In some fields a master's is useful, like CS, where it indicates high level engineer versus a PhD which indicates a focus on pure research. In others, like chemistry, a master's is an afterthought, and a PhD is the only thing that matters.

Comment Re:Yawn (Score 1) 166

Hell, the whole "bad coffee" trope is because traditionally workplaces used economy brand coffee.

The "free" coffee at my former Fortune-500's office kept declining in quality, at one point our jump server had "ping" aliased to set a payload of 4BAD0FF1CEC0FFEE.

It was almost a relief when they stopped providing free coffee on each floor, instead of taking a 1 minute detour to pour a cup, the whole team would troop down to buy some actually good coffee across the street at Intelligentsia, where sometimes we'd get to chatting with the competition...

Comment Re:Is this about Carplay's UI, or about revenue? (Score 1) 235

For something emergent want to fix right now, like the monthly screeching EAS tones on the radio or closing off the 3-days-dead skunk smell coming in from the "fresh" air vents, I vastly prefer a physical button.

Nothing stops the automaker from also offering voice control as an option, but there are some controls which it just makes sense to have direct hotbutton access.

Comment Re:Not the crime industry that's behind these hack (Score 1) 47

You're so right about executives.
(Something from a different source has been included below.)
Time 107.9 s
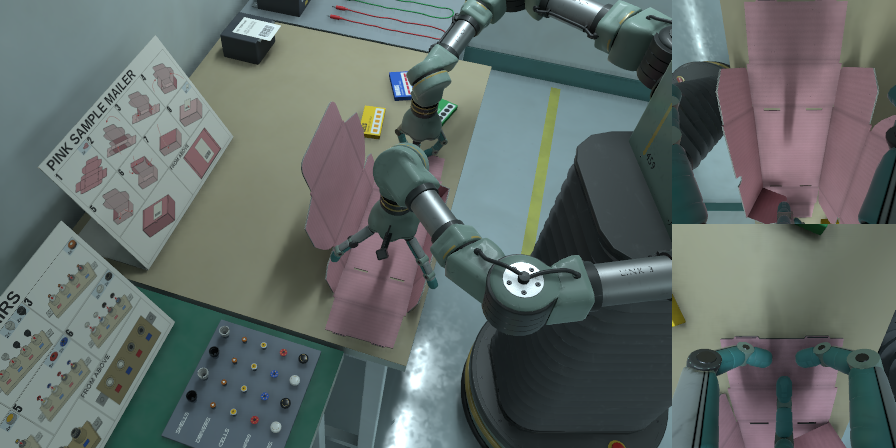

Not only are they worried about this quarter's results above all else, they tend to be nontechnical, sometimes even the CTO. Unless they're smart (and humble) enough to listen to the people they hired to actually know and do this stuff, they're always going to be vulnerable to one-size-fits-all-and-cures-all "solutions" sold using slide decks full of buzzwords like "zero trust". (Yet the company is supposed to put 100% trust in the vendor!)